Well, hello and welcome to the special edition of DC Today that is every Monday going through a handful of different categories. A number of things I think are important across
those familiar categories of the Fed and housing and the economy and all that fun stuff. Let me
start by saying that there are links at the dctoday.com to the Dividend Cafe from Friday,
which dealt with the subject of housing, particularly housing supply.
So the link there to the actual written Dividend Cafe, as well as the video and the podcast. I also
was on Charles Payne's show on Fox Business Friday afternoon talking about dividend growth,
and the link is there as well. Let me get today's market action out of the way. It was how boring of a day was it?
The Dow was up 0.00%, dead flat to the basis point on our percentage basis. Futures last night were
up 50 or 60 points. And then the market opened up about 50 this morning.
And then it kind of zigged and zagged a little up a tiny bit, down a tiny bit.
And then by the end of the day, just ended totally flat on the Dow.
Now, the S&P was up 45 basis points.
The NASDAQ was up 61.
So let's call it half a percent for both of the other two indexes, largely because communication services was up, let's see, 1.89%.
So a big move up there.
Interestingly, consumer staples were also up over 1%.

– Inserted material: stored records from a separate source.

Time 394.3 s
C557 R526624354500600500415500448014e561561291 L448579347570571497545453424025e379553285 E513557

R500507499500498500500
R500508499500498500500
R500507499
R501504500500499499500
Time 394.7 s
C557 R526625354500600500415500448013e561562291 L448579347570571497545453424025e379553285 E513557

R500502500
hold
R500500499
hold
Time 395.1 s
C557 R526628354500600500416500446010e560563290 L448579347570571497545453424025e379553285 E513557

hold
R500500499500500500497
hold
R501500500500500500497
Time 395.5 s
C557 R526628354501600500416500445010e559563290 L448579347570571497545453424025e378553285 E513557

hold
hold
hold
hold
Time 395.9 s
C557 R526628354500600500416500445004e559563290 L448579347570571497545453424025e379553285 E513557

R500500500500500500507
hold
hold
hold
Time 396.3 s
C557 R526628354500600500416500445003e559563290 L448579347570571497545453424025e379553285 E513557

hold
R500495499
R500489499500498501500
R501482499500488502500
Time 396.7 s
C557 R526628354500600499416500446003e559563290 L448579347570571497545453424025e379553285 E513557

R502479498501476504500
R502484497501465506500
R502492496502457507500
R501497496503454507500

But then you had real estate and utilities down a tad.
So a little bifurcation within some of the defensive sectors today.

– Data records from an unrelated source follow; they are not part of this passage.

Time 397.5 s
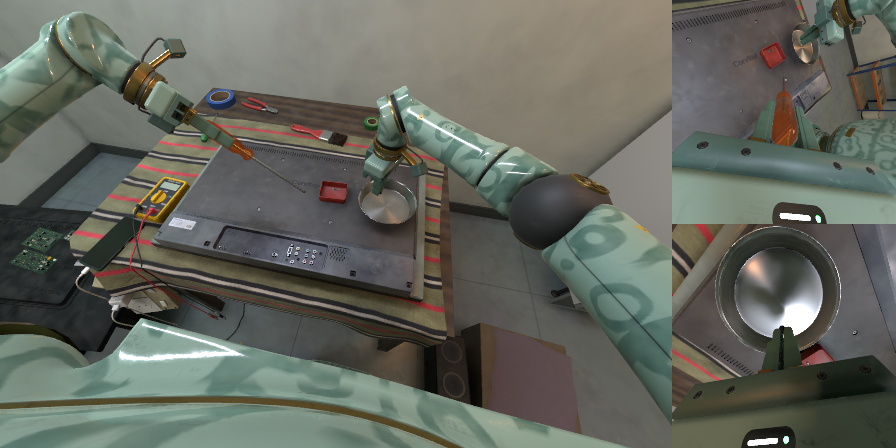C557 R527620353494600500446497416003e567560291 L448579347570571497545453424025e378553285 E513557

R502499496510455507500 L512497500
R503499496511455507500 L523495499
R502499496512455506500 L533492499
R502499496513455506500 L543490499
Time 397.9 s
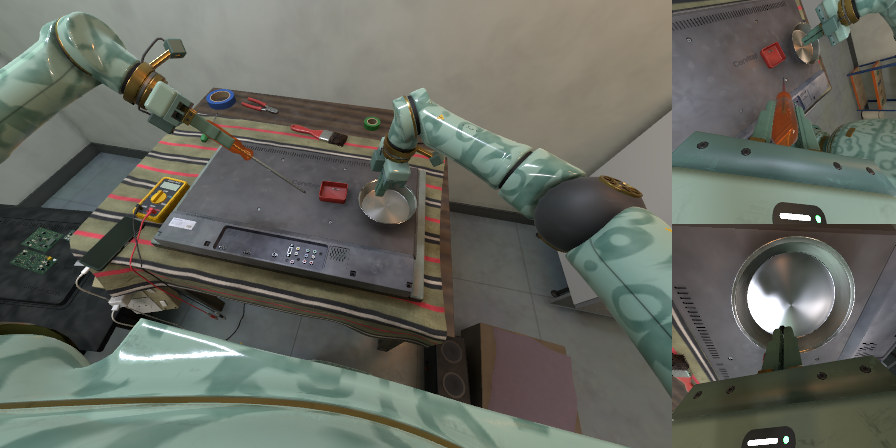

But again, on a dead flat day, none of this is exactly earth shattering.
Speaking of not earth shattering, same in the bond market.

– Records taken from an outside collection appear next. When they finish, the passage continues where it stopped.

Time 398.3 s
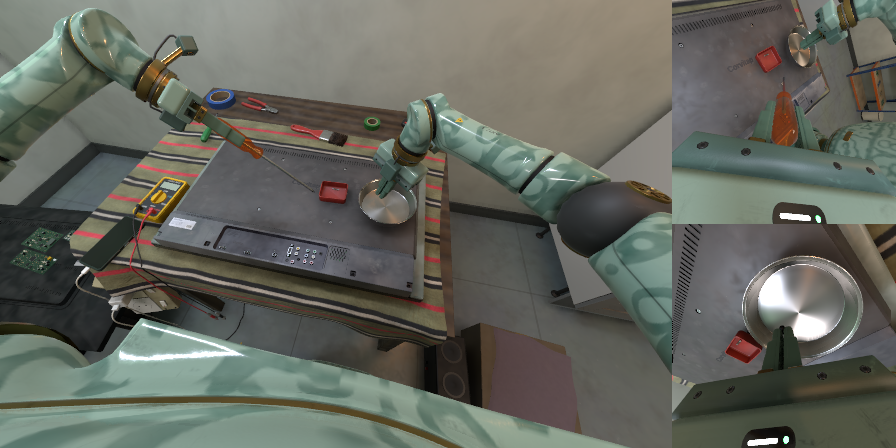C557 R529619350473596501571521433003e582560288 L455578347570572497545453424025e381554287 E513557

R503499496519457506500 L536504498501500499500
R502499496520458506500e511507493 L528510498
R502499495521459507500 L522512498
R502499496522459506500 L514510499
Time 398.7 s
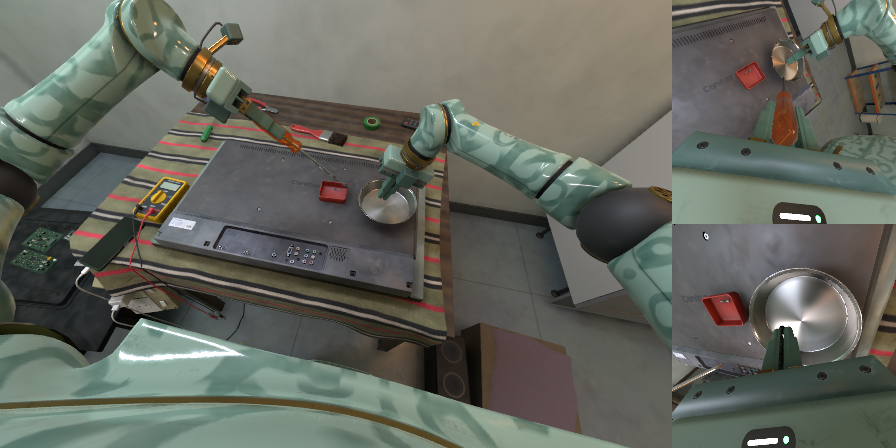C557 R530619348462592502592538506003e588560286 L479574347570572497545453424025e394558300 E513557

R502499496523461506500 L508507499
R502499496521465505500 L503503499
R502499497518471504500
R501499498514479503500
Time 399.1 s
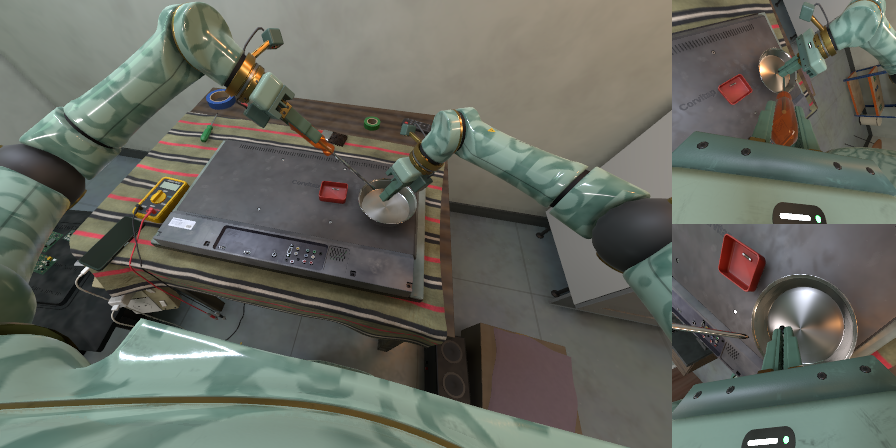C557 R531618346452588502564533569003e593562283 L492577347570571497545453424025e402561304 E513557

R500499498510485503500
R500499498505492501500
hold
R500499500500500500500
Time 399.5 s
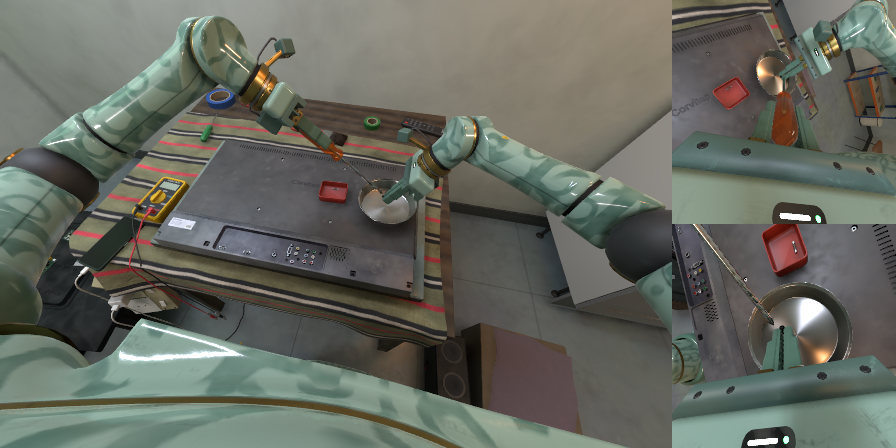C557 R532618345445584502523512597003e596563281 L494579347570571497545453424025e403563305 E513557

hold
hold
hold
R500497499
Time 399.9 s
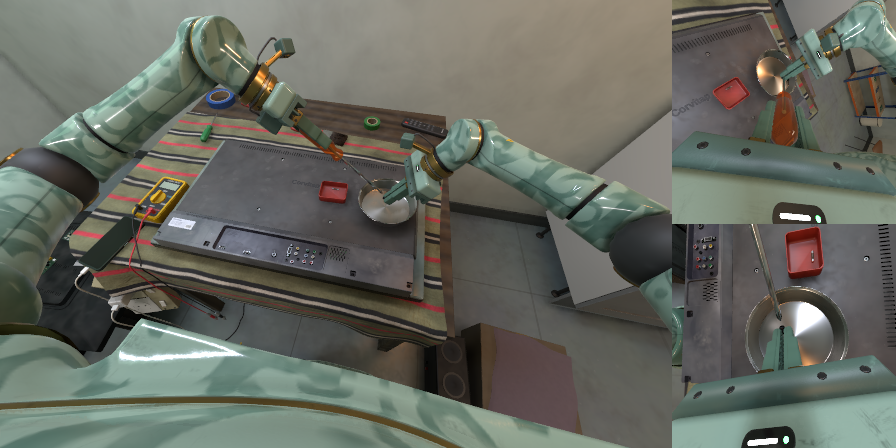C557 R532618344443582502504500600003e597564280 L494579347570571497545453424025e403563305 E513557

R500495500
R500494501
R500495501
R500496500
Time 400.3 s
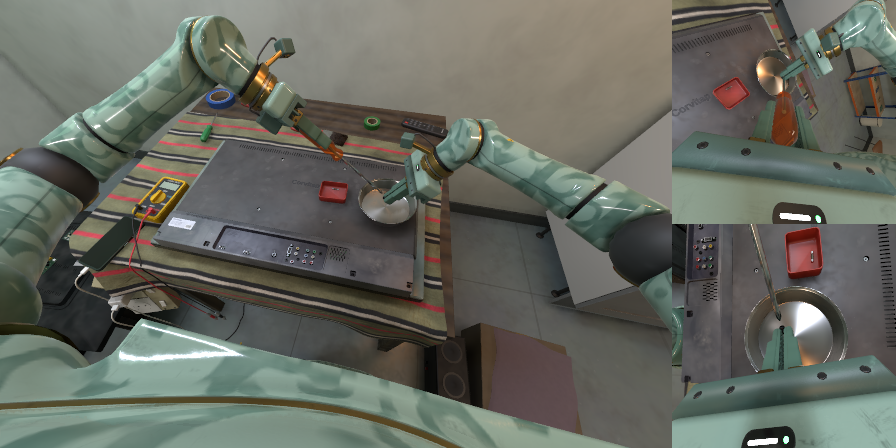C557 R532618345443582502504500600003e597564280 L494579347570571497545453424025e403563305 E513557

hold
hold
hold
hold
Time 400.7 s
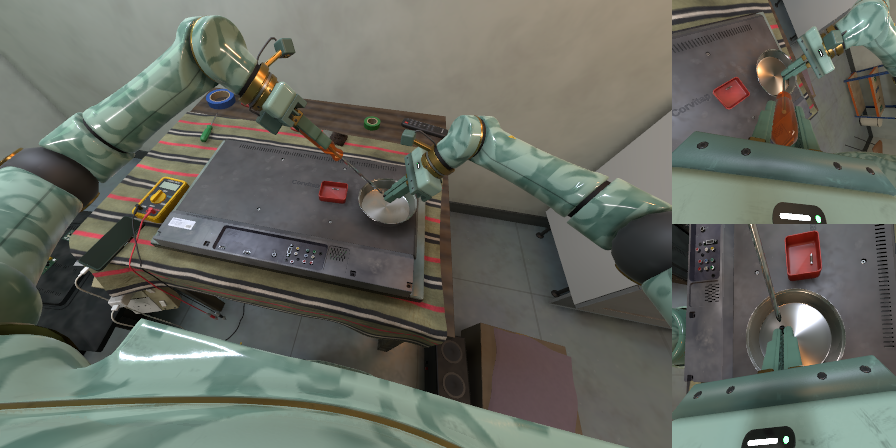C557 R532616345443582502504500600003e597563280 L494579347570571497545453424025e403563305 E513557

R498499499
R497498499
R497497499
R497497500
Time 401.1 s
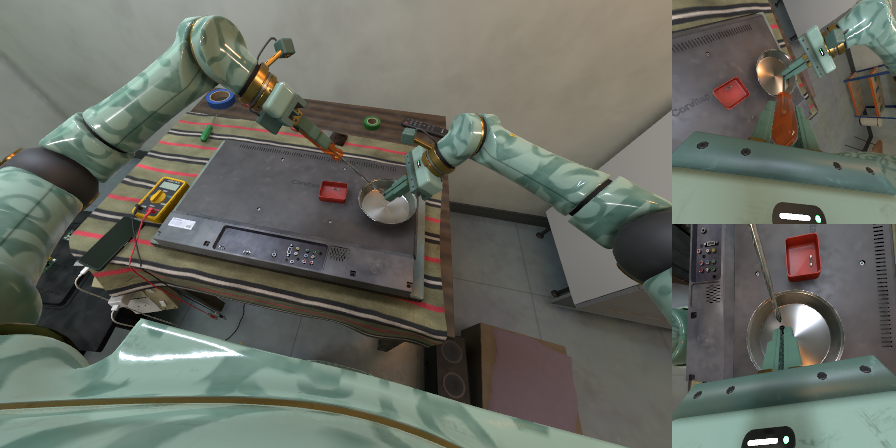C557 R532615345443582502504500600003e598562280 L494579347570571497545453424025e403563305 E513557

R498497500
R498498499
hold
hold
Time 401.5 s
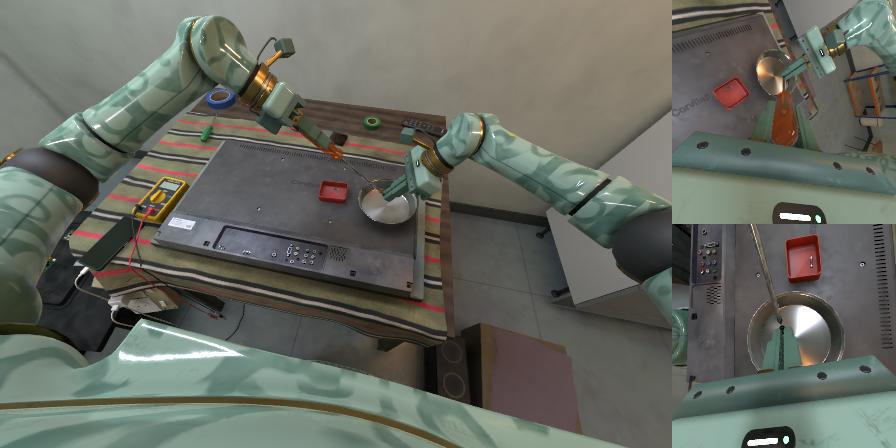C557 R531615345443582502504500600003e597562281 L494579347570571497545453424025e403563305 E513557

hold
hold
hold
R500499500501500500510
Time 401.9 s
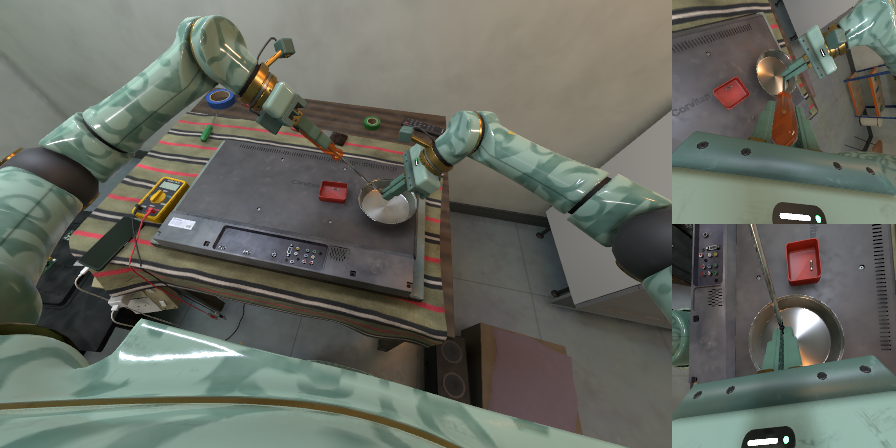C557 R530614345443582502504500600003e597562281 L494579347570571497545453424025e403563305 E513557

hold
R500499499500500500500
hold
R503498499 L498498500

The 10-year yield closed at 3.94%. That was up 1.7 basis points on the day. So basically flat on the long
bond as well. But within the market and a little bit more interesting, 71% of the companies in the
S&P hit a 20 day high late last week in that big rally. That is among the best internal readings. Most companies at a
particular moment in time hitting a 20-day high, it's one of the top five days for breadth,
short-term breadth by that measure in the last 50 years. So I think that's somewhat significant to just point to how broad the rally that came.
Not only was the rally a big deal, but how broad that's been, relatively speaking, in the last month and a half.
Several of the large Wall Street firms have been updating their S&P forecast.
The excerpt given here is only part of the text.